The silicon and/or hafnium that is deposited in layer 34 on the exterior surface 36 of the turbine engine component 20 is in an elemental form and has been found to be readily incorporated into a metal coating (i.e., a diffusion aluminide coating or a chromide coating) as a performance enhancing secondary element that improves high-temperature oxidation resistance. Silicon or hafnium contained within a different type of pre-applied layer on the exterior surface 36 is not effective in being successfully incorporated into a diffusion aluminide coating or a chromide coating as a performance enhancing secondary element. For example, silicon bound in a silicon dioxide layer on the exterior surface 36 prior to aluminiding or chromiding cannot be diffused into the metal coating. Similarly, silicon added to the donor material used during the simple chemical vapor deposition fails to result in the introduction of sufficient silicon into a diffusion aluminide layer to impact the high-temperature oxidation resistance.

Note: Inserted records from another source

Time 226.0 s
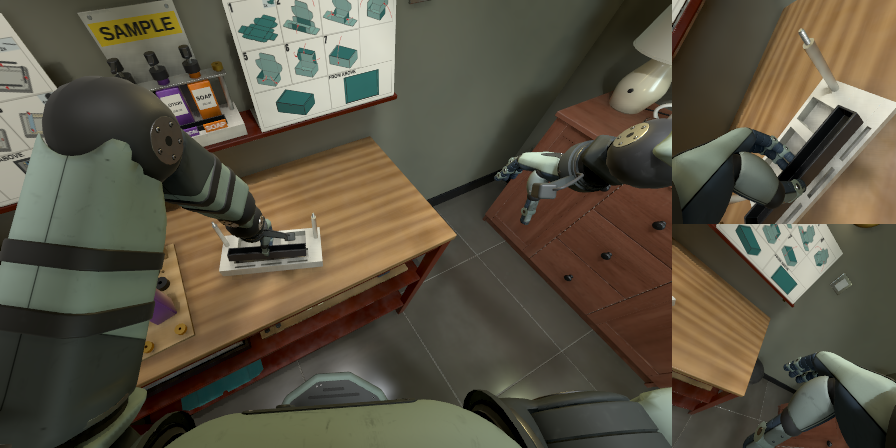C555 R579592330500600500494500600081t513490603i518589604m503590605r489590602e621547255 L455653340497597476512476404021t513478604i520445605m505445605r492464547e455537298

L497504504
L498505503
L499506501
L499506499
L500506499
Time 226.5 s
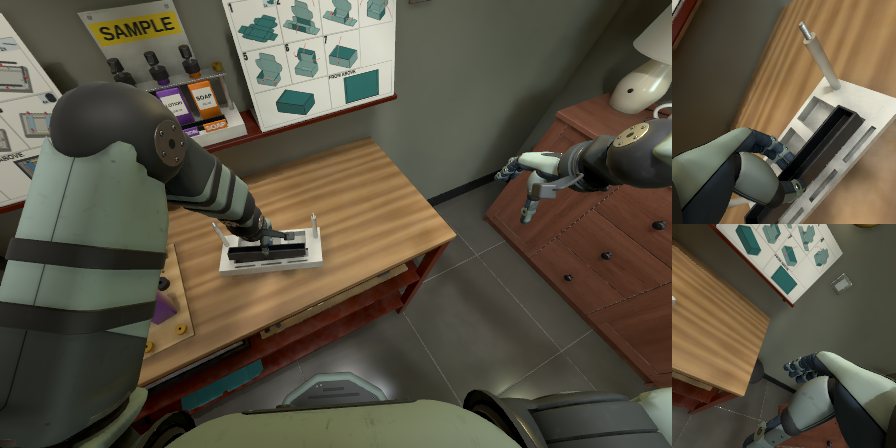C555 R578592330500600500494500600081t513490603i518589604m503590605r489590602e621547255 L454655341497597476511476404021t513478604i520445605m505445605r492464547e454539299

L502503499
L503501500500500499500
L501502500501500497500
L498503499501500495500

In addition, the amount of silicon and/or hafnium deposited onto the exterior surface 36 of the turbine engine component 20 and subsequently incorporated into the aluminide or chromide coating influences the high-temperature oxidation resistance of the diffusion aluminide or chromide layer. As explained below, the amount of secondary element deposited onto the exterior surface 36 can be controlled by controlling the volume of the environment about the turbine engine component 20 in which the vapor phase reactant is confined.

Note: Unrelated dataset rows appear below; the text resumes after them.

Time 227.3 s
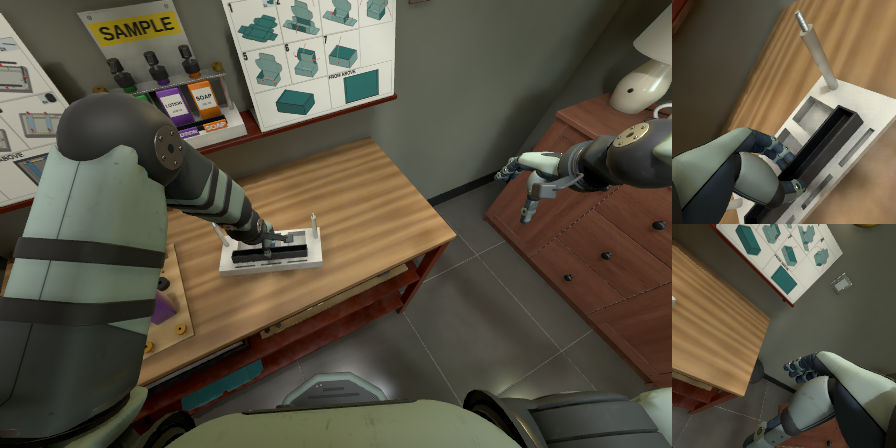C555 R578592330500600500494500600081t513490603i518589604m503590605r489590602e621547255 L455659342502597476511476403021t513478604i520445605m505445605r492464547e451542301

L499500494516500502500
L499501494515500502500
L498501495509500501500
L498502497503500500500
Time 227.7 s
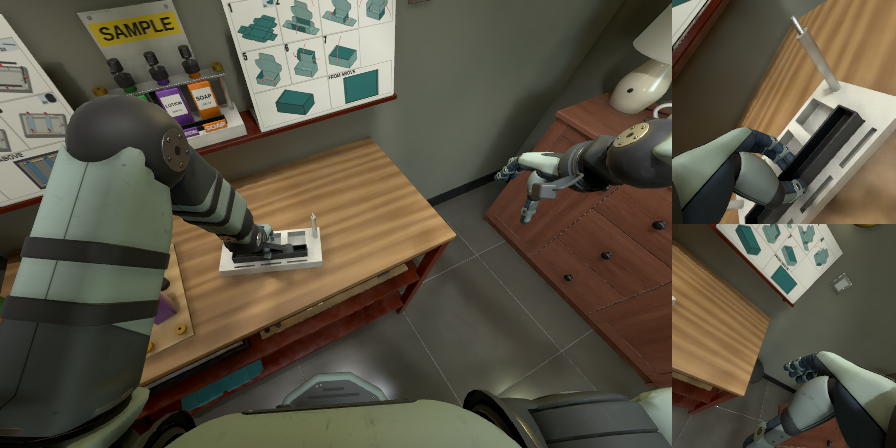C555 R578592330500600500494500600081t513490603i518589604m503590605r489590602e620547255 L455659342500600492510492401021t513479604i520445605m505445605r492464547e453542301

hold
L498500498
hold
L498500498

With reference to FIG. 2 and in accordance with an alternative embodiment, a deposition system 10 a confines the turbine engine component 20 and the source material 32 inside a partially-sealed container 50 that is placed into the reaction chamber 12. The container 50 includes a cup-shaped body 52 and a removable lid 54 that provides access to the interior of the container 50 for adding the source material 32 to the crucible 30 and placing the component 20 into the container 50. The container 50 provides confinement of the vapor phase reactant released from the source material 32 in the crucible 30, which increases the concentration of the vapor phase reactant and hence, the concentration of vaporized silicon or hafnium in the vicinity of the gas turbine engine component 20.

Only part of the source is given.